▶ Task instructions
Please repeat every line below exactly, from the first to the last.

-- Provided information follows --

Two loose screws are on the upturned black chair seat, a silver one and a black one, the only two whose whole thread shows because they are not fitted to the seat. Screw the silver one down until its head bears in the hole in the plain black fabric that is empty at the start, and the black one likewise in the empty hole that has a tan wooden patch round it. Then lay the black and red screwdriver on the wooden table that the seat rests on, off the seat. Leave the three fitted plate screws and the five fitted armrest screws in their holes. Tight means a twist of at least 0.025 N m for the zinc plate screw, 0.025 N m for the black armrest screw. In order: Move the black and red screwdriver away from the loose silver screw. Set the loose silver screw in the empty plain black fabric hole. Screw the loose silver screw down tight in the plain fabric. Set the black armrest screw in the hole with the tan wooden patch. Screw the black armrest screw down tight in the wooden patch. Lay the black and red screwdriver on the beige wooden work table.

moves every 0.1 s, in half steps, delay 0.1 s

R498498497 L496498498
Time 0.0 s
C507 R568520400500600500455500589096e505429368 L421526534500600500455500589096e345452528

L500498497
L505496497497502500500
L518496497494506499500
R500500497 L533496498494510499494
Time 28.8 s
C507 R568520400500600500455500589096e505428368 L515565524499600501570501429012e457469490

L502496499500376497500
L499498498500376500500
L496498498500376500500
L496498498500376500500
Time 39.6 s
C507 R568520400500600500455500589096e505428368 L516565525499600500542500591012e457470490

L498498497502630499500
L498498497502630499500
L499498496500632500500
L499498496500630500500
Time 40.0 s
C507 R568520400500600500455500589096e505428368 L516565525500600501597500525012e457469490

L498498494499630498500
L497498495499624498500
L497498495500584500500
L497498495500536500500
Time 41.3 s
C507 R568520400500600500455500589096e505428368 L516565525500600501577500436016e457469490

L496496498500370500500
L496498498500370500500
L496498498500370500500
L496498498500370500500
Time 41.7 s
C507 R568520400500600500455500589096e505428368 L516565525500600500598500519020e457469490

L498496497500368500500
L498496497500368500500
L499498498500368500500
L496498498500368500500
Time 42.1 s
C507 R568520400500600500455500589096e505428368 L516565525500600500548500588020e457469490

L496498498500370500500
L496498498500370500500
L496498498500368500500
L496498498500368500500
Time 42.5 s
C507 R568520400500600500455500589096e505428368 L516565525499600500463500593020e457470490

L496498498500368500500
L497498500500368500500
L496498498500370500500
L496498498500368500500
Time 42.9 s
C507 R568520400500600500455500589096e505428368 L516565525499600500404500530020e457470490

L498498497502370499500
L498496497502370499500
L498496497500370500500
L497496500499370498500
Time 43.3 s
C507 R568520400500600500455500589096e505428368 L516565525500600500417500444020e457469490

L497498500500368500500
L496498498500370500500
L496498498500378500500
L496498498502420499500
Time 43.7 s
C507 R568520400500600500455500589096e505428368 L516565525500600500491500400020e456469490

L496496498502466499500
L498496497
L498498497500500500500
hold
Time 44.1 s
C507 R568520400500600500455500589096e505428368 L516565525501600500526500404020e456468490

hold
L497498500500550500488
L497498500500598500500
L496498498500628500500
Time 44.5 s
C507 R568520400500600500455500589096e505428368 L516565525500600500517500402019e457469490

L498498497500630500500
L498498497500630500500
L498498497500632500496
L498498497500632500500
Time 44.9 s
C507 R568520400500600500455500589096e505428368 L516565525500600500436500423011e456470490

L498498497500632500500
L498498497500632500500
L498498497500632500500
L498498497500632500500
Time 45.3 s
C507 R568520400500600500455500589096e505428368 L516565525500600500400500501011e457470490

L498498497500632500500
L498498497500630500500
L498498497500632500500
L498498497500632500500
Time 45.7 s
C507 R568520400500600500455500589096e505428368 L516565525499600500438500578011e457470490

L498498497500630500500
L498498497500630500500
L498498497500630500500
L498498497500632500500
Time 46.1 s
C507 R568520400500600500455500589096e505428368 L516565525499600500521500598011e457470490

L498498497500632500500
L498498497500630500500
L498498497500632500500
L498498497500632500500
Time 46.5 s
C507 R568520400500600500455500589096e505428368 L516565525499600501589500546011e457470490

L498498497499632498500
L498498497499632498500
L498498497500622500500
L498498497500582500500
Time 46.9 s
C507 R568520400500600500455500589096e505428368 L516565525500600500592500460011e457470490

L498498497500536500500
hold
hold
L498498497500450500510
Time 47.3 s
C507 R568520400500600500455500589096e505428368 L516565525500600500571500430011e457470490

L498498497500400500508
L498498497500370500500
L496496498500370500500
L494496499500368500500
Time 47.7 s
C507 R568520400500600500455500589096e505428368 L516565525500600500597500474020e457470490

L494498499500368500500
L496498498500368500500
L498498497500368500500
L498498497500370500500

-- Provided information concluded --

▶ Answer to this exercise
Two loose screws are on the upturned black chair seat, a silver one and a black one, the only two whose whole thread shows because they are not fitted to the seat. Screw the silver one down until its head bears in the hole in the plain black fabric that is empty at the start, and the black one likewise in the empty hole that has a tan wooden patch round it. Then lay the black and red screwdriver on the wooden table that the seat rests on, off the seat. Leave the three fitted plate screws and the five fitted armrest screws in their holes. Tight means a twist of at least 0.025 N m for the zinc plate screw, 0.025 N m for the black armrest screw. In order: Move the black and red screwdriver away from the loose silver screw. Set the loose silver screw in the empty plain black fabric hole. Screw the loose silver screw down tight in the plain fabric. Set the black armrest screw in the hole with the tan wooden patch. Screw the black armrest screw down tight in the wooden patch. Lay the black and red screwdriver on the beige wooden work table.

moves every 0.1 s, in half steps, delay 0.1 s

R498498497 L496498498
Time 0.0 s
C507 R568520400500600500455500589096e505429368 L421526534500600500455500589096e345452528

L500498497
L505496497497502500500
L518496497494506499500
R500500497 L533496498494510499494
Time 28.8 s
C507 R568520400500600500455500589096e505428368 L515565524499600501570501429012e457469490

L502496499500376497500
L499498498500376500500
L496498498500376500500
L496498498500376500500
Time 39.6 s
C507 R568520400500600500455500589096e505428368 L516565525499600500542500591012e457470490

L498498497502630499500
L498498497502630499500
L499498496500632500500
L499498496500630500500
Time 40.0 s
C507 R568520400500600500455500589096e505428368 L516565525500600501597500525012e457469490

L498498494499630498500
L497498495499624498500
L497498495500584500500
L497498495500536500500
Time 41.3 s
C507 R568520400500600500455500589096e505428368 L516565525500600501577500436016e457469490

L496496498500370500500
L496498498500370500500
L496498498500370500500
L496498498500370500500
Time 41.7 s
C507 R568520400500600500455500589096e505428368 L516565525500600500598500519020e457469490

L498496497500368500500
L498496497500368500500
L499498498500368500500
L496498498500368500500
Time 42.1 s
C507 R568520400500600500455500589096e505428368 L516565525500600500548500588020e457469490

L496498498500370500500
L496498498500370500500
L496498498500368500500
L496498498500368500500
Time 42.5 s
C507 R568520400500600500455500589096e505428368 L516565525499600500463500593020e457470490

L496498498500368500500
L497498500500368500500
L496498498500370500500
L496498498500368500500
Time 42.9 s
C507 R568520400500600500455500589096e505428368 L516565525499600500404500530020e457470490

L498498497502370499500
L498496497502370499500
L498496497500370500500
L497496500499370498500
Time 43.3 s
C507 R568520400500600500455500589096e505428368 L516565525500600500417500444020e457469490

L497498500500368500500
L496498498500370500500
L496498498500378500500
L496498498502420499500
Time 43.7 s
C507 R568520400500600500455500589096e505428368 L516565525500600500491500400020e456469490

L496496498502466499500
L498496497
L498498497500500500500
hold
Time 44.1 s
C507 R568520400500600500455500589096e505428368 L516565525501600500526500404020e456468490

hold
L497498500500550500488
L497498500500598500500
L496498498500628500500
Time 44.5 s
C507 R568520400500600500455500589096e505428368 L516565525500600500517500402019e457469490

L498498497500630500500
L498498497500630500500
L498498497500632500496
L498498497500632500500
Time 44.9 s
C507 R568520400500600500455500589096e505428368 L516565525500600500436500423011e456470490

L498498497500632500500
L498498497500632500500
L498498497500632500500
L498498497500632500500
Time 45.3 s
C507 R568520400500600500455500589096e505428368 L516565525500600500400500501011e457470490

L498498497500632500500
L498498497500630500500
L498498497500632500500
L498498497500632500500
Time 45.7 s
C507 R568520400500600500455500589096e505428368 L516565525499600500438500578011e457470490

L498498497500630500500
L498498497500630500500
L498498497500630500500
L498498497500632500500
Time 46.1 s
C507 R568520400500600500455500589096e505428368 L516565525499600500521500598011e457470490

L498498497500632500500
L498498497500630500500
L498498497500632500500
L498498497500632500500
Time 46.5 s
C507 R568520400500600500455500589096e505428368 L516565525499600501589500546011e457470490

L498498497499632498500
L498498497499632498500
L498498497500622500500
L498498497500582500500
Time 46.9 s
C507 R568520400500600500455500589096e505428368 L516565525500600500592500460011e457470490

L498498497500536500500
hold
hold
L498498497500450500510
Time 47.3 s
C507 R568520400500600500455500589096e505428368 L516565525500600500571500430011e457470490

L498498497500400500508
L498498497500370500500
L496496498500370500500
L494496499500368500500
Time 47.7 s
C507 R568520400500600500455500589096e505428368 L516565525500600500597500474020e457470490

L494498499500368500500
L496498498500368500500
L498498497500368500500
L498498497500370500500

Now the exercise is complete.